The standard Transformer models in machine learning have encountered significant challenges when applied to graph data due to their quadratic computational complexity, which scales with the number of nodes in the graph. Past efforts to navigate these obstacles have tended to diminish the key advantage of self-attention, which is a global receptive field, or have been incompatible with the relative structural encoding used in graph Transformers.
A team of researchers proposed a novel solution named AnchorGT, which addresses the scalability issue while simultaneously maintaining the power of transformers. The central concept of AnchorGT is assigning a small set of strategically chosen “anchor” nodes that represent information hubs. Instead of every node attending to all others, nodes only need to attend to their local neighbors and these anchors, substantially reducing computational load while still transmitting wider information.

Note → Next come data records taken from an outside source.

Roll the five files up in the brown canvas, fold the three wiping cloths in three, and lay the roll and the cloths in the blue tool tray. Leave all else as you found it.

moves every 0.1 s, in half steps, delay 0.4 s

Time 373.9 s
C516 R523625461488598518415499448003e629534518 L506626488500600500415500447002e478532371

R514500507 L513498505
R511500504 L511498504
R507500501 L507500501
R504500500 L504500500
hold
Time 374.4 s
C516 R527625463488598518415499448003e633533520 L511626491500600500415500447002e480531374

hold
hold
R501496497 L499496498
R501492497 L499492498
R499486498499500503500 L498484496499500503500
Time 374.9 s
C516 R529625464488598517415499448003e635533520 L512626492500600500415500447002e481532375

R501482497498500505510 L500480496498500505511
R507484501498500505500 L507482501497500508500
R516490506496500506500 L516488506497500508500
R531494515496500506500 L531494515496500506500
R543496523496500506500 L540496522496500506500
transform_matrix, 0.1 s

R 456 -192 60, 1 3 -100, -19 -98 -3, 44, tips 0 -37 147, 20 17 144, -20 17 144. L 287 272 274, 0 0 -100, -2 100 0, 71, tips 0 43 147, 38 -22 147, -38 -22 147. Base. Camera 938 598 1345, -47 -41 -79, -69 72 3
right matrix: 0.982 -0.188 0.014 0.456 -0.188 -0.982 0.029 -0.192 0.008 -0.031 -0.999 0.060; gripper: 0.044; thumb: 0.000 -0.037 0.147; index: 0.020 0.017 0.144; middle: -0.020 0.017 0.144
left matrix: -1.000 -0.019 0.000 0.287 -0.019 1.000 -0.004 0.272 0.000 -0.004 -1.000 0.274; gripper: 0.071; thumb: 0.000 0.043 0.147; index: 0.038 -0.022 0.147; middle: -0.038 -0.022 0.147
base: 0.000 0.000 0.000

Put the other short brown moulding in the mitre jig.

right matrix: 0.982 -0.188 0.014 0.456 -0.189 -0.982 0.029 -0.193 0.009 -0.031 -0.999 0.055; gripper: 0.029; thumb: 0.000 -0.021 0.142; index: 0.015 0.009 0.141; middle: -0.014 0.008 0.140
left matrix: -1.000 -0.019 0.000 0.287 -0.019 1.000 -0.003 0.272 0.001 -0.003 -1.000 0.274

The team used a concept from graph theory called the “k-dominating set” to select these anchor nodes. This efficient selection process involves iteratively choosing high-degree nodes and removing their k-hop neighborhoods until all nodes are covered. Each node’s attention is then focused on its k-hop neighbors and the anchor set.
The researchers theoretically demonstrated that AnchorGT is more expressive than traditional graph neural networks. This was based on certain conditions, such as the shortest path distance, and according to the Weisfeiler-Lehman test, a powerful tool for graph representation analysis.

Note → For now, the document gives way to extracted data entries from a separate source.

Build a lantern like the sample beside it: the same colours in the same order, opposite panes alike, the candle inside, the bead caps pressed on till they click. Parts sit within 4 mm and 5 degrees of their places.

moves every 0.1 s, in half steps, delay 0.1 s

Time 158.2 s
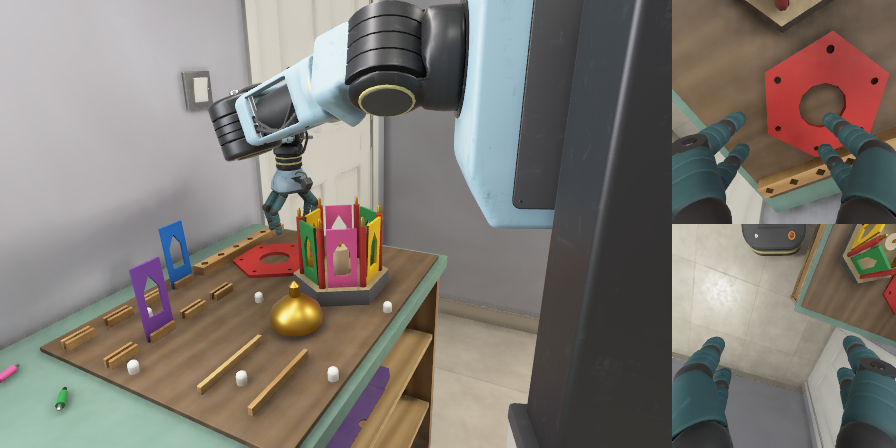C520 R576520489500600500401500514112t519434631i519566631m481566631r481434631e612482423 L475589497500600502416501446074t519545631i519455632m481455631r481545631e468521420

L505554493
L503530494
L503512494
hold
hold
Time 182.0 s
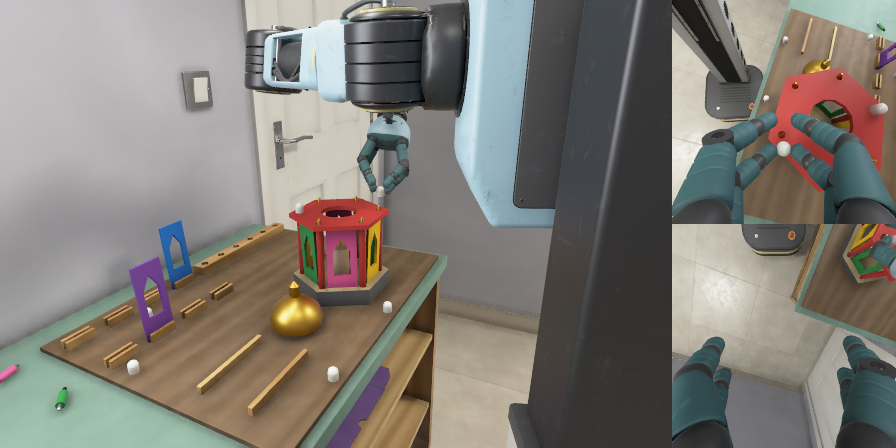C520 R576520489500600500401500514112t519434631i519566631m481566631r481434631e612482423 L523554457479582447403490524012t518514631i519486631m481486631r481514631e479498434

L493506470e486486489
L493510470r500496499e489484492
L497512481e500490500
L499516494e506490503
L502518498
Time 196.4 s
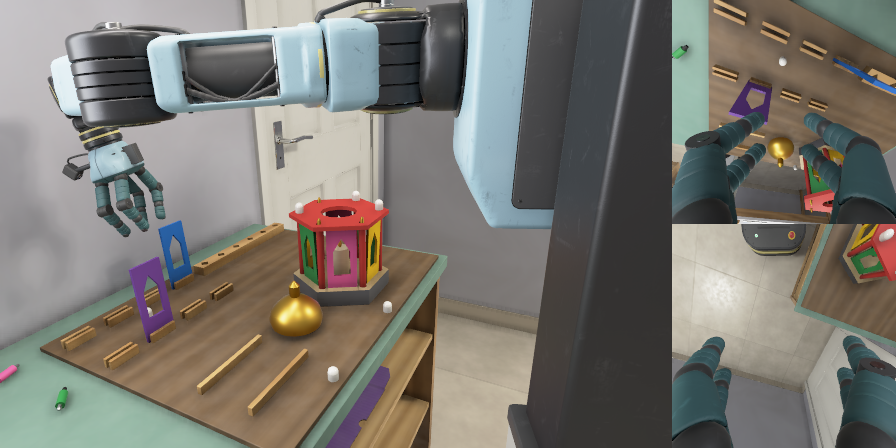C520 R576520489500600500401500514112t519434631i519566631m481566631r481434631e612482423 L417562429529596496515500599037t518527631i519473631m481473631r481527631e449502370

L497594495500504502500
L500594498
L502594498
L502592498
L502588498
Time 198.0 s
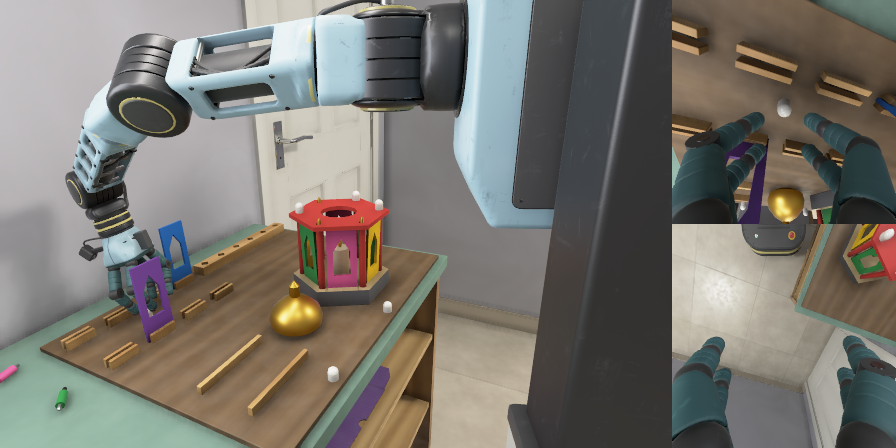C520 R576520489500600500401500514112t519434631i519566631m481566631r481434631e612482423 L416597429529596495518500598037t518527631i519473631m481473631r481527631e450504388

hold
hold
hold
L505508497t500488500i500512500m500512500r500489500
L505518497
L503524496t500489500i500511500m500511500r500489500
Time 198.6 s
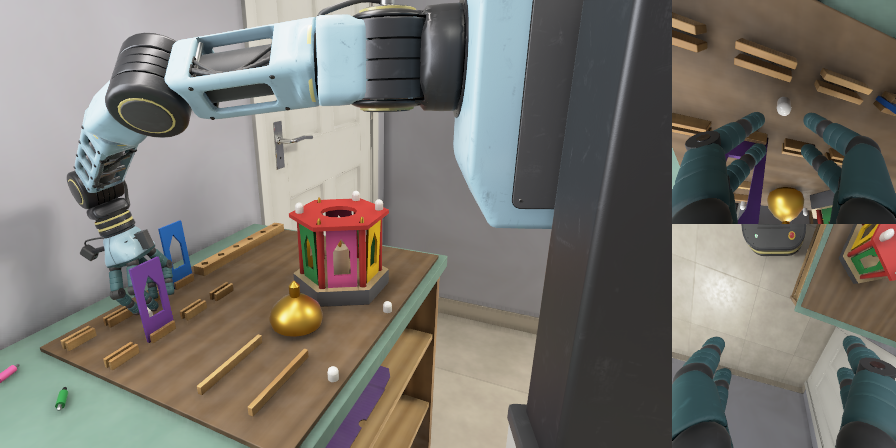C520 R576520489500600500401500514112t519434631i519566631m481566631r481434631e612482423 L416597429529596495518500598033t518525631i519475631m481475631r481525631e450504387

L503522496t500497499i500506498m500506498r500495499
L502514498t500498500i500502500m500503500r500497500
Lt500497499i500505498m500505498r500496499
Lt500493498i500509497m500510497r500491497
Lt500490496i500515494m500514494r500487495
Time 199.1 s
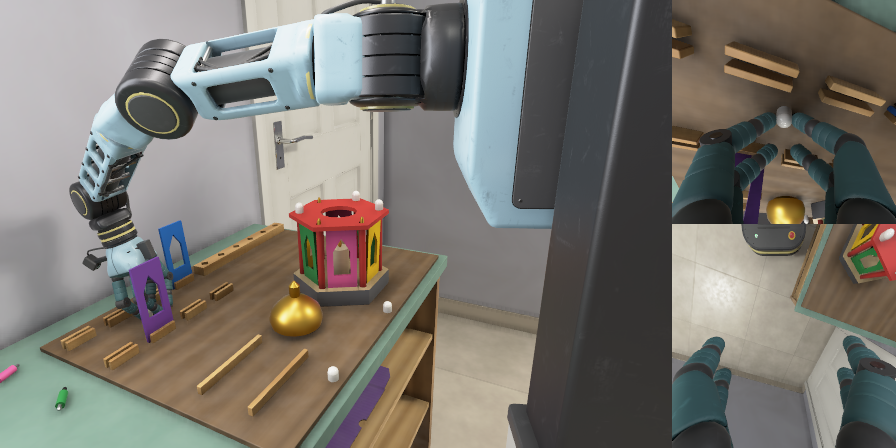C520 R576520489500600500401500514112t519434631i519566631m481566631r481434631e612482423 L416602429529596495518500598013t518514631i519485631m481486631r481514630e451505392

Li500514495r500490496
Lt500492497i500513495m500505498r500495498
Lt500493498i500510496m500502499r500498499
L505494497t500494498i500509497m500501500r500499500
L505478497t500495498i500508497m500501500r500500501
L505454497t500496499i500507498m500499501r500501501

Throughout their experiments, the researchers tested AnchorGT versions of popular graph Transformer models on multiple learning tasks. The results showed that these AnchorGT models matched or outperformed their original models in performance while being more memory-efficient and faster. For example, Graphormer-AnchorGT outperformed the original Graphormer using 60% less GPU memory during training.
The success of AnchorGT is attributed to its ability to maintain a balance between computational efficiency and expressive power. By utilizing the concept of anchor nodes and redesigning the attention mechanism, the researchers have made graph Transformers more practical for large-scale data, extending their applications to a wider range of domains involving graph-structured data.